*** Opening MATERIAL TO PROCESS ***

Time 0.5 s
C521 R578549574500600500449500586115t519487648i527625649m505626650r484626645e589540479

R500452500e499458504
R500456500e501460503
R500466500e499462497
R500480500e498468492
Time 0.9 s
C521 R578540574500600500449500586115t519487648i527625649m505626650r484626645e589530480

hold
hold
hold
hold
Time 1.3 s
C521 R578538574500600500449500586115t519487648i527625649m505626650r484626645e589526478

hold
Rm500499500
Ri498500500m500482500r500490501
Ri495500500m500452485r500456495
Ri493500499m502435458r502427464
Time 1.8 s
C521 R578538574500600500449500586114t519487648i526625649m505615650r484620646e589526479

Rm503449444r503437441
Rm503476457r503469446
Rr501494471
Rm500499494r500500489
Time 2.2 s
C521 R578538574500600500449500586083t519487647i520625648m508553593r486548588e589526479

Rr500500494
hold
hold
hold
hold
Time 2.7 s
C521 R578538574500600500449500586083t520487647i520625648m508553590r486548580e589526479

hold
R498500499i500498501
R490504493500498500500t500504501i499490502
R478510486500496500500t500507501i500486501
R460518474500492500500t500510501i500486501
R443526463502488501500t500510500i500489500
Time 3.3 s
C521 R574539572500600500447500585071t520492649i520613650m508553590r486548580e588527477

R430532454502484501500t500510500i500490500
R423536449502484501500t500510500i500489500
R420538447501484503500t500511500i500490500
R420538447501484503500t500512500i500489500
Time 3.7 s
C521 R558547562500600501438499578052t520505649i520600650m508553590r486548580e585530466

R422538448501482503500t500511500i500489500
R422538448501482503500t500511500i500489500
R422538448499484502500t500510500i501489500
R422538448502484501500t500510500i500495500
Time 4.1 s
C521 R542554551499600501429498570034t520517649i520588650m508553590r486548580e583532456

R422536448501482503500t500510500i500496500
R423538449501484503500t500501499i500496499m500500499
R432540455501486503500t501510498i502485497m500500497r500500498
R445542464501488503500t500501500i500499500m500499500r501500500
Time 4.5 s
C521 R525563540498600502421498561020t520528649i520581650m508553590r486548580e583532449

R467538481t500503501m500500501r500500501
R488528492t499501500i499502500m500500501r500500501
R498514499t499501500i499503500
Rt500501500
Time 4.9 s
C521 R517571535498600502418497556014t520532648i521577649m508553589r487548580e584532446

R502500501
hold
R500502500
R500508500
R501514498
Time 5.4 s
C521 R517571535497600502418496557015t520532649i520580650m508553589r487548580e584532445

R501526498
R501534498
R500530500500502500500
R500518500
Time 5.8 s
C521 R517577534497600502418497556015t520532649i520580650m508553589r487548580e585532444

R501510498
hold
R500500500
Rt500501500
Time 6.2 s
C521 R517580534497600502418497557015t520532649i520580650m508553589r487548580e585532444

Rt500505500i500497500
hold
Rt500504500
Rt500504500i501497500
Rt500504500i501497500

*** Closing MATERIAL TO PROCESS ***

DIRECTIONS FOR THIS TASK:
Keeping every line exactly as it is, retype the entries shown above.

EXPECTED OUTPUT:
Time 0.5 s
C521 R578549574500600500449500586115t519487648i527625649m505626650r484626645e589540479

R500452500e499458504
R500456500e501460503
R500466500e499462497
R500480500e498468492
Time 0.9 s
C521 R578540574500600500449500586115t519487648i527625649m505626650r484626645e589530480

hold
hold
hold
hold
Time 1.3 s
C521 R578538574500600500449500586115t519487648i527625649m505626650r484626645e589526478

hold
Rm500499500
Ri498500500m500482500r500490501
Ri495500500m500452485r500456495
Ri493500499m502435458r502427464
Time 1.8 s
C521 R578538574500600500449500586114t519487648i526625649m505615650r484620646e589526479

Rm503449444r503437441
Rm503476457r503469446
Rr501494471
Rm500499494r500500489
Time 2.2 s
C521 R578538574500600500449500586083t519487647i520625648m508553593r486548588e589526479

Rr500500494
hold
hold
hold
hold
Time 2.7 s
C521 R578538574500600500449500586083t520487647i520625648m508553590r486548580e589526479

hold
R498500499i500498501
R490504493500498500500t500504501i499490502
R478510486500496500500t500507501i500486501
R460518474500492500500t500510501i500486501
R443526463502488501500t500510500i500489500
Time 3.3 s
C521 R574539572500600500447500585071t520492649i520613650m508553590r486548580e588527477

R430532454502484501500t500510500i500490500
R423536449502484501500t500510500i500489500
R420538447501484503500t500511500i500490500
R420538447501484503500t500512500i500489500
Time 3.7 s
C521 R558547562500600501438499578052t520505649i520600650m508553590r486548580e585530466

R422538448501482503500t500511500i500489500
R422538448501482503500t500511500i500489500
R422538448499484502500t500510500i501489500
R422538448502484501500t500510500i500495500
Time 4.1 s
C521 R542554551499600501429498570034t520517649i520588650m508553590r486548580e583532456

R422536448501482503500t500510500i500496500
R423538449501484503500t500501499i500496499m500500499
R432540455501486503500t501510498i502485497m500500497r500500498
R445542464501488503500t500501500i500499500m500499500r501500500
Time 4.5 s
C521 R525563540498600502421498561020t520528649i520581650m508553590r486548580e583532449

R467538481t500503501m500500501r500500501
R488528492t499501500i499502500m500500501r500500501
R498514499t499501500i499503500
Rt500501500
Time 4.9 s
C521 R517571535498600502418497556014t520532648i521577649m508553589r487548580e584532446

R502500501
hold
R500502500
R500508500
R501514498
Time 5.4 s
C521 R517571535497600502418496557015t520532649i520580650m508553589r487548580e584532445

R501526498
R501534498
R500530500500502500500
R500518500
Time 5.8 s
C521 R517577534497600502418497556015t520532649i520580650m508553589r487548580e585532444

R501510498
hold
R500500500
Rt500501500
Time 6.2 s
C521 R517580534497600502418497557015t520532649i520580650m508553589r487548580e585532444

Rt500505500i500497500
hold
Rt500504500
Rt500504500i501497500
Rt500504500i501497500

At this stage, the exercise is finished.